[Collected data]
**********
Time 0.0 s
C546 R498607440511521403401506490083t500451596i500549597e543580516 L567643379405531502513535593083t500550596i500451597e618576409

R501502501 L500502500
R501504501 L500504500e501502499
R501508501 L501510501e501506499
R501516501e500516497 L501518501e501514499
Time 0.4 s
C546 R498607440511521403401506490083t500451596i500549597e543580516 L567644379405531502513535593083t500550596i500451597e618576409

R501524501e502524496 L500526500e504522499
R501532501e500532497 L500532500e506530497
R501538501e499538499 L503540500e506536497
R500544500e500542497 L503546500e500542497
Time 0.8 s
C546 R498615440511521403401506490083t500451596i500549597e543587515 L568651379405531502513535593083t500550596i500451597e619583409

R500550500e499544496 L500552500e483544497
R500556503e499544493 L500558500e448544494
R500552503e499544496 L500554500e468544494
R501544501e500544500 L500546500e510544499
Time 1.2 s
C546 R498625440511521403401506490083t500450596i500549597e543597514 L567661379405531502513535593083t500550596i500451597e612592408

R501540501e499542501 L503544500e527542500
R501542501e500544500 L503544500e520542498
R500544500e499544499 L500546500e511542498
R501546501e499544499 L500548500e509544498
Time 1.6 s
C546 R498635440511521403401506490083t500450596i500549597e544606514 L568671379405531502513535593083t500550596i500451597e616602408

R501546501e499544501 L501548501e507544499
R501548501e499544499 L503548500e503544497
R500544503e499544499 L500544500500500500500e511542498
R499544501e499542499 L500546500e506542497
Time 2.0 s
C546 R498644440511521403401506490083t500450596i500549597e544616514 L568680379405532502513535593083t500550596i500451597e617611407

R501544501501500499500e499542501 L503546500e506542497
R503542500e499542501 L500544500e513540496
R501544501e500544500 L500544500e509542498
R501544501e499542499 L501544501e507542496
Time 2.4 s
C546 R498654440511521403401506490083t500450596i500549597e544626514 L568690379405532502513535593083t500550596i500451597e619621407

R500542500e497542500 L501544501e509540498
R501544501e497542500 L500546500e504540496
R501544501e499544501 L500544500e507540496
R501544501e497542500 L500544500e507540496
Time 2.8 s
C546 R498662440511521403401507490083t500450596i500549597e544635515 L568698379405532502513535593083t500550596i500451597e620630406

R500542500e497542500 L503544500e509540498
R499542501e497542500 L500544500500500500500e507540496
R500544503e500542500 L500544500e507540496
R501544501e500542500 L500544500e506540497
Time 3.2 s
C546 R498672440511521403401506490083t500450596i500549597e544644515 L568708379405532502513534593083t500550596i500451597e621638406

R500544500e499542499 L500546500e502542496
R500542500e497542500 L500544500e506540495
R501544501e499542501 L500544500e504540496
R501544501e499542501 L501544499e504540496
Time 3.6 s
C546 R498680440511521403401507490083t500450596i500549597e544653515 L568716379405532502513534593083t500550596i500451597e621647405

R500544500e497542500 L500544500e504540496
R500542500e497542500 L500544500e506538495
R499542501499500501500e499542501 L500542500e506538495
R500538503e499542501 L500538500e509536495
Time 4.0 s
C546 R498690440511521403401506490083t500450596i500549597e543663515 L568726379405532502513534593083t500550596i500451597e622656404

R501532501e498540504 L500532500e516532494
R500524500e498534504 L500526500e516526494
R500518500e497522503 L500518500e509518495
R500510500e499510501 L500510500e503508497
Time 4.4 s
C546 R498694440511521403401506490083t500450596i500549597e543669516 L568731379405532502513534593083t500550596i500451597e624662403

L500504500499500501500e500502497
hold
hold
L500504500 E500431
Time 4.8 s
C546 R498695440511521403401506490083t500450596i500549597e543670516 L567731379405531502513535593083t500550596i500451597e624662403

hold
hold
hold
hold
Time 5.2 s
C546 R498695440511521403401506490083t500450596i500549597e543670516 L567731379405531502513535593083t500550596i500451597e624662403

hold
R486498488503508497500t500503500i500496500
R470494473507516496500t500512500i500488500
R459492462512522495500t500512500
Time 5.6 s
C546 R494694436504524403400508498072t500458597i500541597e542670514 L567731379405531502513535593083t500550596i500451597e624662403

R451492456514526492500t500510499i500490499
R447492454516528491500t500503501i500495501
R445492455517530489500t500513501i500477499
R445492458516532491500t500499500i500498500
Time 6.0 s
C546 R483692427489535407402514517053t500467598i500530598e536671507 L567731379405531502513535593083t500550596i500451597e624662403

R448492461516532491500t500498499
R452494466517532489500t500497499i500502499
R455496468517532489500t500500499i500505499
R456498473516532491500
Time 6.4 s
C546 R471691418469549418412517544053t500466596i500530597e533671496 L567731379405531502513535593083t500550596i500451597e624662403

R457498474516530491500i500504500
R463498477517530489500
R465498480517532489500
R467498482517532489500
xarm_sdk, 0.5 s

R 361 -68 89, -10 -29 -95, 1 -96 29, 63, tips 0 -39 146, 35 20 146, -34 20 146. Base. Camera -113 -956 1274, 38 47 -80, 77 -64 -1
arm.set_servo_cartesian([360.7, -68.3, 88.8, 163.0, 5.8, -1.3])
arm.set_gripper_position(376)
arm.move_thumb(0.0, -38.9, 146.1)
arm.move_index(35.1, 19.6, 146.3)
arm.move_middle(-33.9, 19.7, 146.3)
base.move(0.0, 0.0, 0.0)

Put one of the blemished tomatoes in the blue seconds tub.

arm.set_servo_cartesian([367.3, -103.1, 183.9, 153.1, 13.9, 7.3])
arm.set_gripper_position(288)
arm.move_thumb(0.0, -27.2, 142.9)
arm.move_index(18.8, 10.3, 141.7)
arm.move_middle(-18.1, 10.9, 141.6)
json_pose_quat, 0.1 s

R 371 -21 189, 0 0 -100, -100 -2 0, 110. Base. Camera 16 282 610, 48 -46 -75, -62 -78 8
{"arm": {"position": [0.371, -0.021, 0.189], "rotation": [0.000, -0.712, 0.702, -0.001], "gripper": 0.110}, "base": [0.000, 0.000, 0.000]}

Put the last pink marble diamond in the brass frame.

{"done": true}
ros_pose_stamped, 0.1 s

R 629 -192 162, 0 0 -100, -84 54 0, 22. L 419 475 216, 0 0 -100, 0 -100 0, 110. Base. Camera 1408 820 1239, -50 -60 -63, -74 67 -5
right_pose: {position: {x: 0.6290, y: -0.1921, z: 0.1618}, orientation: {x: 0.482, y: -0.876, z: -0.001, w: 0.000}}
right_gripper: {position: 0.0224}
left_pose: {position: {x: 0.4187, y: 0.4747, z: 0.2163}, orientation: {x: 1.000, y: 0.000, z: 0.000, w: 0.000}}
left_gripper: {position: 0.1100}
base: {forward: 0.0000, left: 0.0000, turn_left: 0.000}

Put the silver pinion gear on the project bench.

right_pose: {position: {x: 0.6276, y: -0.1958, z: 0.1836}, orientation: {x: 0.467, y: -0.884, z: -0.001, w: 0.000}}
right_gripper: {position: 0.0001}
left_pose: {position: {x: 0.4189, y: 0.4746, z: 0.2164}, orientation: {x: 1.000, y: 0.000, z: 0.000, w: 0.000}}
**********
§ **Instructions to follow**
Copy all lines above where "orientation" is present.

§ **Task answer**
right_pose: {position: {x: 0.6290, y: -0.1921, z: 0.1618}, orientation: {x: 0.482, y: -0.876, z: -0.001, w: 0.000}}
left_pose: {position: {x: 0.4187, y: 0.4747, z: 0.2163}, orientation: {x: 1.000, y: 0.000, z: 0.000, w: 0.000}}
right_pose: {position: {x: 0.6276, y: -0.1958, z: 0.1836}, orientation: {x: 0.467, y: -0.884, z: -0.001, w: 0.000}}
left_pose: {position: {x: 0.4189, y: 0.4746, z: 0.2164}, orientation: {x: 1.000, y: 0.000, z: 0.000, w: 0.000}}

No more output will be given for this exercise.